Durante anos desejei ser actor devido às cenas de choro. Sim, sou tão lamechas quanto isso. Nunca a "suspension of misbelief" funcionou tão bem comigo como nas cenas em que um actor/actriz, em grande plano, deixava rolar uma lágrima por todo o rosto. Emocionava-me a história, a comoção da personagem, o caminho que a lágrima escolhia entre nervos e pele e que nenhum realizador alguma vez poderia encenar.
Só há poucos anos me falaram dos truques dos actores: o colírio, o fumo do cigarro para os olhos se irritarem, não pestanejar durante muito tempo, uma técnica muscular facial qualquer que só uns raros dominam. E estragaram-me a vida.

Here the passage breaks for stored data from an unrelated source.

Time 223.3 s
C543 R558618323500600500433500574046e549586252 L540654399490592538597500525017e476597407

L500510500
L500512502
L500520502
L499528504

Prejudicaram-me a escuridão sagrada das salas de cinema. Interromperam-me a "suspension" para me pôr a pensar.
Desaparece assim a maior percentagem da convicção que dedicava a interromper a minha vida, com prazer, para me imaginar na pele da personagem comovida.

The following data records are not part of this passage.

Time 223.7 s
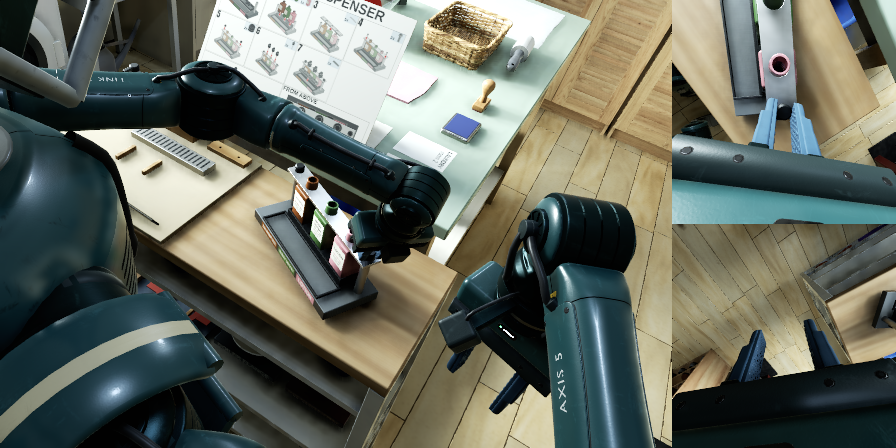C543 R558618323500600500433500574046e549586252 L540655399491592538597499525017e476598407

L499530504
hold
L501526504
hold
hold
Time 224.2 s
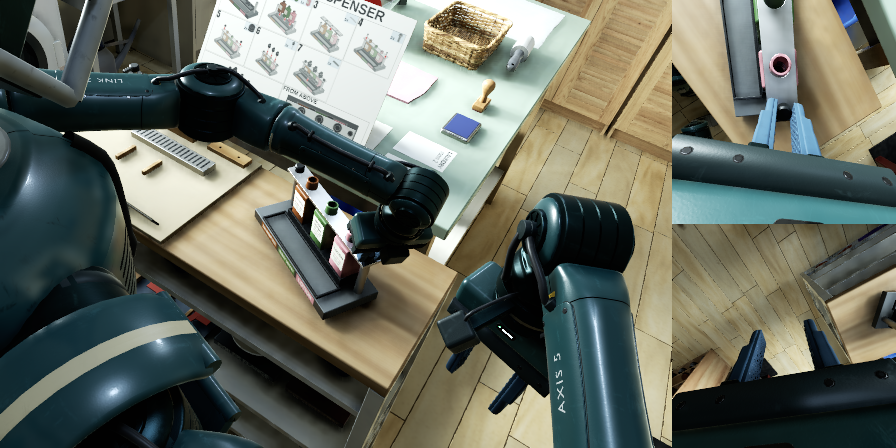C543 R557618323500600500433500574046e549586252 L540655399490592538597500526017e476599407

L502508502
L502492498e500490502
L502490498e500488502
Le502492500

Como um ilusionista alcoolizado que, por estar fora de si, partilhasse connosco o segredo dos seus truques - destruiu-se a magia.
Resta-me apenas o caminho que as lágrimas inventadas para aquele momento continuam a percorrer de forma aleatória, a esperança de que existam actores ainda tão ingénuos quanto eu em relação aos truques supracitados, e uma cada vez menor percentagem de sonho. Uma bem menor vontade de vir algum dia a ser actor. E tenho pena. Consigo chorar.